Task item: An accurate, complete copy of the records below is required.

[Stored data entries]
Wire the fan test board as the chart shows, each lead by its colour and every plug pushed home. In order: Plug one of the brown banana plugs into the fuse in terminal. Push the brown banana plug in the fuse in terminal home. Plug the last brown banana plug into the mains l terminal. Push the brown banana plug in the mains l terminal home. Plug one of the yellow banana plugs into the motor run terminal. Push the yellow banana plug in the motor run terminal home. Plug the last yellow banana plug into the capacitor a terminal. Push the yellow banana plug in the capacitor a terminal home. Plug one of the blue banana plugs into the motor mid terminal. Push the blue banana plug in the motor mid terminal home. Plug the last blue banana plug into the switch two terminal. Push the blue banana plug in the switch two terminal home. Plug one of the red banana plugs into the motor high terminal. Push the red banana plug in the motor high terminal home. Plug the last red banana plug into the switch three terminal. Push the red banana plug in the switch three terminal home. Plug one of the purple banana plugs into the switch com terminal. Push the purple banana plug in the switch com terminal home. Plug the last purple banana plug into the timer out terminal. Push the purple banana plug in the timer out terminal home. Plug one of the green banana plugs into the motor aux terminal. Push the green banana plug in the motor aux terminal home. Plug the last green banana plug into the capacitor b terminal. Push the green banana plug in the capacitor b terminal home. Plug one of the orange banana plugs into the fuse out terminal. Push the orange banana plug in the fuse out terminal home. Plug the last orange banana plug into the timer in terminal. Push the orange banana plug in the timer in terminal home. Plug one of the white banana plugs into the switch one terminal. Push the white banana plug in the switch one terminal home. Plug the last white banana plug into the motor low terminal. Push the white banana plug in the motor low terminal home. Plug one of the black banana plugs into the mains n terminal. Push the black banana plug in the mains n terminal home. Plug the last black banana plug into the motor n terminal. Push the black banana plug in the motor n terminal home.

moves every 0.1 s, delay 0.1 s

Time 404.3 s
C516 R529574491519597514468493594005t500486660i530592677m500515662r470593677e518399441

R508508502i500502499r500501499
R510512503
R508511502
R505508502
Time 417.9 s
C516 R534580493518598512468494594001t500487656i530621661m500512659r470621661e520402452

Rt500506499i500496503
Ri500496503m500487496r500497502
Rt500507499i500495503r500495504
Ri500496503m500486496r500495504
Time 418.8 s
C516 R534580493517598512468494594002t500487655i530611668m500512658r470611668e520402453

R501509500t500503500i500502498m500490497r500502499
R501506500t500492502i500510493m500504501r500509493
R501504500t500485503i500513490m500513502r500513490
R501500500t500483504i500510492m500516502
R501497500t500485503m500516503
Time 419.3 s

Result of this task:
Wire the fan test board as the chart shows, each lead by its colour and every plug pushed home. In order: Plug one of the brown banana plugs into the fuse in terminal. Push the brown banana plug in the fuse in terminal home. Plug the last brown banana plug into the mains l terminal. Push the brown banana plug in the mains l terminal home. Plug one of the yellow banana plugs into the motor run terminal. Push the yellow banana plug in the motor run terminal home. Plug the last yellow banana plug into the capacitor a terminal. Push the yellow banana plug in the capacitor a terminal home. Plug one of the blue banana plugs into the motor mid terminal. Push the blue banana plug in the motor mid terminal home. Plug the last blue banana plug into the switch two terminal. Push the blue banana plug in the switch two terminal home. Plug one of the red banana plugs into the motor high terminal. Push the red banana plug in the motor high terminal home. Plug the last red banana plug into the switch three terminal. Push the red banana plug in the switch three terminal home. Plug one of the purple banana plugs into the switch com terminal. Push the purple banana plug in the switch com terminal home. Plug the last purple banana plug into the timer out terminal. Push the purple banana plug in the timer out terminal home. Plug one of the green banana plugs into the motor aux terminal. Push the green banana plug in the motor aux terminal home. Plug the last green banana plug into the capacitor b terminal. Push the green banana plug in the capacitor b terminal home. Plug one of the orange banana plugs into the fuse out terminal. Push the orange banana plug in the fuse out terminal home. Plug the last orange banana plug into the timer in terminal. Push the orange banana plug in the timer in terminal home. Plug one of the white banana plugs into the switch one terminal. Push the white banana plug in the switch one terminal home. Plug the last white banana plug into the motor low terminal. Push the white banana plug in the motor low terminal home. Plug one of the black banana plugs into the mains n terminal. Push the black banana plug in the mains n terminal home. Plug the last black banana plug into the motor n terminal. Push the black banana plug in the motor n terminal home.

moves every 0.1 s, delay 0.1 s

Time 404.3 s
C516 R529574491519597514468493594005t500486660i530592677m500515662r470593677e518399441

R508508502i500502499r500501499
R510512503
R508511502
R505508502
Time 417.9 s
C516 R534580493518598512468494594001t500487656i530621661m500512659r470621661e520402452

Rt500506499i500496503
Ri500496503m500487496r500497502
Rt500507499i500495503r500495504
Ri500496503m500486496r500495504
Time 418.8 s
C516 R534580493517598512468494594002t500487655i530611668m500512658r470611668e520402453

R501509500t500503500i500502498m500490497r500502499
R501506500t500492502i500510493m500504501r500509493
R501504500t500485503i500513490m500513502r500513490
R501500500t500483504i500510492m500516502
R501497500t500485503m500516503
Time 419.3 s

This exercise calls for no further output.